Learning Notes on The Art of Unix Programming 12 - On Optimization Timing and Techniques
=============== Optimization
Regarding optimization, the first question in Unix is when not to optimize, and only then how to optimize.
The most effective optimizations are often things other than optimization itself, such as a clear and clean design.
12.1 Don't Just Do Something, Stand There The programmer's toolkit.
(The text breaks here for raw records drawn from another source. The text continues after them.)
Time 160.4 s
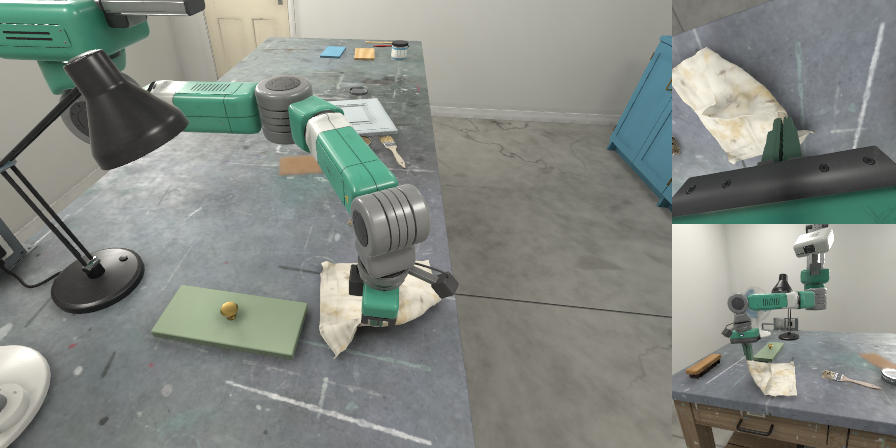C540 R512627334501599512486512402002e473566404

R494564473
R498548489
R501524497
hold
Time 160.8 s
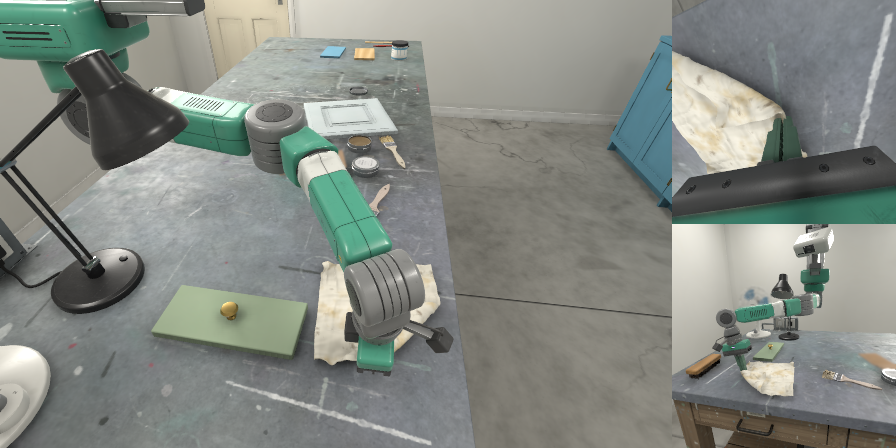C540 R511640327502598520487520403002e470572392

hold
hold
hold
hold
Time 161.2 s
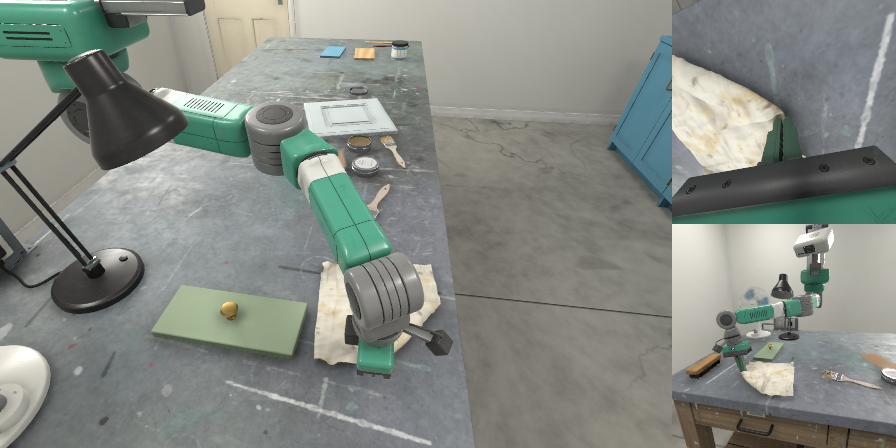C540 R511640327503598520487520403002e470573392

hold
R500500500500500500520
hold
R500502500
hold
Reasons not to optimize include waiting for hardware to upgrade itself in a few months, freeing up time for more meaningful tasks such as algorithm complexity, clean and clear design, structured design, and transparent, visible design. 12.2 Estimate First, Then Optimize If there is concrete evidence that an application is running slowly, then (and only then) should you consider optimizing the code. But before implementing, estimate first. Unix has profilers: make good use of them. Interpreting profiler diagnostics is an art. 12.3 The Perils of Non-Locality The most effective way to optimize code is to keep it short and simple. Never throw core data structures and time-critical loops out of the cache. Small is beautiful. Instruction loading often takes more time than execution. 12.4.1 Batch Processing Persistent service daemons are more typical Unix-style batch processing examples. There are two reasons to write persistent daemons (as opposed to CLI servers that start a fresh session with each invocation): one is obvious, and one is a bit more subtle. The obvious reason is to control updates to shared resources. The less obvious reason is that background programs, even if not processing updates, can amortize the cost of reading a backend database across multiple requests. -------------------------------- Why does the author particularly like analyzing examples like email? Is it because email services are exceptionally well-implemented in Unix, making them representative of Unix in networking, or is the author's background in networking and email? Including DNS, P0P3, SMTP, IMAP XML markup language: protocol language; --------------------------------- 12.4 Achieving Both: Low Cache, High Throughput
Cache operation results to reduce login latency. For example, the use of binary caches can eliminate the overhead associated with parsing text database files. Some Unix variants already use this technique to speed up access to password information.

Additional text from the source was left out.